The Hammerstone shadowing utility solves this. You can import like so:
local shadow = mjrequire "hammerstone/utils/shadow"Once you've imported this module, you have access to the shadow:shadow function, which takes in a Lua module, and re-configures it as a valid shadow. This is a transformation step, and allows you to author a normal Lua file, without defining onload.
Here is the same example from above, rewritten using this utility:
-- Include the shadowing utility
mjrequire "hammerstone/utils/shadow"
-- Start by defining a module matching the name of the shadowed module. No more need for 'mod'
local localPlayer = {
greet = "Hello World" -- The public state you define here will also be available on the parent module
}
-- 'preload' amd 'postload' are called automatically when the file is first required. It's equivalent to placing code directly into 'onload', as you can see above.
function localPlayer:preload(parent)
mj:log("Onload Called")
end
-- To shadow a function, just define it. The only different is the first argument should always be called 'super', and represents
-- the original function (which you should probably call).
function localPlayer:setMapMode(super, newMapModeOrNil, shouldSnap)
mj:log("Before setMapMode")
super(newMapModeOrNil, shouldSnap)
mj:log("After setMapMode")
end
-- Public non-shadow functions that you define will automatically be available on the base game module.
function localPlayer:newFunction()
mj:log("New Function")
end
-- This line does all the work for you.

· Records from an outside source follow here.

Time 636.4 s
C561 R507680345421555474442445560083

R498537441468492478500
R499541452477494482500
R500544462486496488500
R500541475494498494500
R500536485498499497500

It will convert the current `localPlayer` module, into a module matching the format of Sapiens.
return shadow:shadow(localPlayer)In case this example wasn't clear, what's happening here is that shadow:shadow performs a transformation on your code, taking a straight-forward Lua file, and re-configuring it under the hood to use the mod:onload syntax.
So, in a nutshell, shadow:shadow defines mod:onload, and runs the following logic inside of it:
- Copies local variables from the shadow module into the parent module (i.e., greet)

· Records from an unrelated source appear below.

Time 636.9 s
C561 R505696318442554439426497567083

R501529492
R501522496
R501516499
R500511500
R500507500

- Iterates over the functions in the parent module, and checks the shadow for functions with the same name. If they exist, shadow them automatically.
- Takes any remaining functions in the shadow, and copies them into the parent (i.e., newFunction)
Style Suggestion
To make it easier to understand shadows, I suggest two style tips:
- Always call the first argument of a shadowed function
super - Use the @shadow annotation comment
Example:
--- @shadow
function localPlayer:setMapMode(super, newMapModeOrNil, shouldSnap)
...
endDebugging Tip
To debug the shadowing module, you can always print out the resulting module:
local debugLocalPlayer = shadow:shadow(localPlayer)
mj:log(debugLocalPlayer)
return debugLocalPlayerCommon Issue
One last thing to note, is self vs. the module name.
INFO
In short: Use self inside of shadowed functions to gain a reference to the true parent module. Using the module name will just give you a copy of the current file, which isn't what you want.
If this is confusing for you, try printing out self and localPlayer to see the difference.
Imagine you're shadowing a fake file called 'birdBath.lua'
function birdBath:fillWithWater(super, liters)
...
endInside of this function, it's very natural that you want to access the 'birdBath' module, to access the internal state. For example:
WRONG
function birdBath:fillWithWater(super, liters)
super(liters)
mj:log("New Water Level: " .. birdBath.waterLevel)
endAs you might have noticed, using birdBath to refer to the module is WRONG. At this point, birdBath will refer to the current file, not the actual birdBath module (the base game module, containing water level information).
RIGHT
function birdBath:fillWithWater(super, liters)
super(liters)
mj:log("New Water Level: " .. self.waterLevel)
endThe correct way to refer to the actual birdBath module is using the self variable, which is special in lua, and contains the parent module. Once the shadow:shadow nonsense is finished, the shadowed function will exist in birdBath, meaning that self correctly refers to the parent module, not the current module.